DealScorer
Financial Analysis

What Is My Target Business Actually Worth? A Practical Guide to Valuation Multiples

February 8, 202611 min read

Valuation is where most first-time buyers feel the most uncertainty. You find a business with $250,000 in SDE and the seller wants $750,000. Is that reasonable? Too high? A steal? Without context, the number is meaningless. With context, you can determine not just whether the price is fair, but what you can negotiate it to.

How Multiples Work

The core concept is straightforward. A business is worth its earnings multiplied by a number that reflects risk, growth, and quality. That number is the multiple.

Purchase Price = Earnings x Multiple

For owner-operated businesses under approximately $1 million in earnings, the earnings metric is typically SDE (Seller's Discretionary Earnings). For larger or management-run businesses, it is EBITDA. The multiple applied to SDE is always lower than the EBITDA multiple for the same business, because SDE is a larger number. Both should produce the same purchase price.

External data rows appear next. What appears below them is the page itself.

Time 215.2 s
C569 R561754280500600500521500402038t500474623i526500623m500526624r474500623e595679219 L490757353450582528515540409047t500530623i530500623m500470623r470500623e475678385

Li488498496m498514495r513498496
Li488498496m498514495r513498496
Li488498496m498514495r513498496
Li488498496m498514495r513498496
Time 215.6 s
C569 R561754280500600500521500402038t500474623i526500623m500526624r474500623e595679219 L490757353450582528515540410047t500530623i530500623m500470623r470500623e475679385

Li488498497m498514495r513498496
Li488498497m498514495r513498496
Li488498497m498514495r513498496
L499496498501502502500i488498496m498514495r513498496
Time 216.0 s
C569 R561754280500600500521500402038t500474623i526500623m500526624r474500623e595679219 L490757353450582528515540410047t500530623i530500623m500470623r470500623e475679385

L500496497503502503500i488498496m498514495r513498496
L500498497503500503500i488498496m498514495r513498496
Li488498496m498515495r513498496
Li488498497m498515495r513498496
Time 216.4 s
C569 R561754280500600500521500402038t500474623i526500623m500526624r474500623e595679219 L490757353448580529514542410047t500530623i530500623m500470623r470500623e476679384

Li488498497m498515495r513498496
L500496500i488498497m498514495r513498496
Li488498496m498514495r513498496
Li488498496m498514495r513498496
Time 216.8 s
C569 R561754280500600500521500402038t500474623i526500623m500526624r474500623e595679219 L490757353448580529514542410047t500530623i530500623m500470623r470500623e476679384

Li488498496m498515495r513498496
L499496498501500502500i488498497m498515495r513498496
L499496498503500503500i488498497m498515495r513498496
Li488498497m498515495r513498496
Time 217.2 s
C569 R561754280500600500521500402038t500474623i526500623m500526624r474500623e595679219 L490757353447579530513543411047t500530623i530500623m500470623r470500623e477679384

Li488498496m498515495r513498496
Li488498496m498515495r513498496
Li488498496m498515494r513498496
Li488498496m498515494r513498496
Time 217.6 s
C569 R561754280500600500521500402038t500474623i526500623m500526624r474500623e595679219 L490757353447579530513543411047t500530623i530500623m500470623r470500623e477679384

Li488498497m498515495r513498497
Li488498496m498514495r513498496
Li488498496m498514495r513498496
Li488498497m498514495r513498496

The national median SDE multiple across all industries is approximately 2.3x to 2.8x, according to data from BizBuySell, the IBBA, and the Pepperdine Private Capital Markets Project. But "across all industries" is almost useless for evaluating a specific deal. Multiples vary enormously by industry, business size, and individual business characteristics.

What Drives the Multiple Up

Eight factors have the most consistent impact on where a business falls within its industry's multiple range. Based on our in-depth analysis of real listings and deal discussions, along with established valuation research, these are the factors that move multiples the most:

Size of earnings. This is the single most consistent predictor. Larger businesses command higher multiples because they are perceived as less risky, more institutionalized, and more attractive to a broader pool of buyers. A business with $150,000 in SDE might trade at 2.0x. The same business type at $800,000 in SDE might trade at 3.5x. The relationship between size and multiple is well-established in valuation literature and observable in transaction data.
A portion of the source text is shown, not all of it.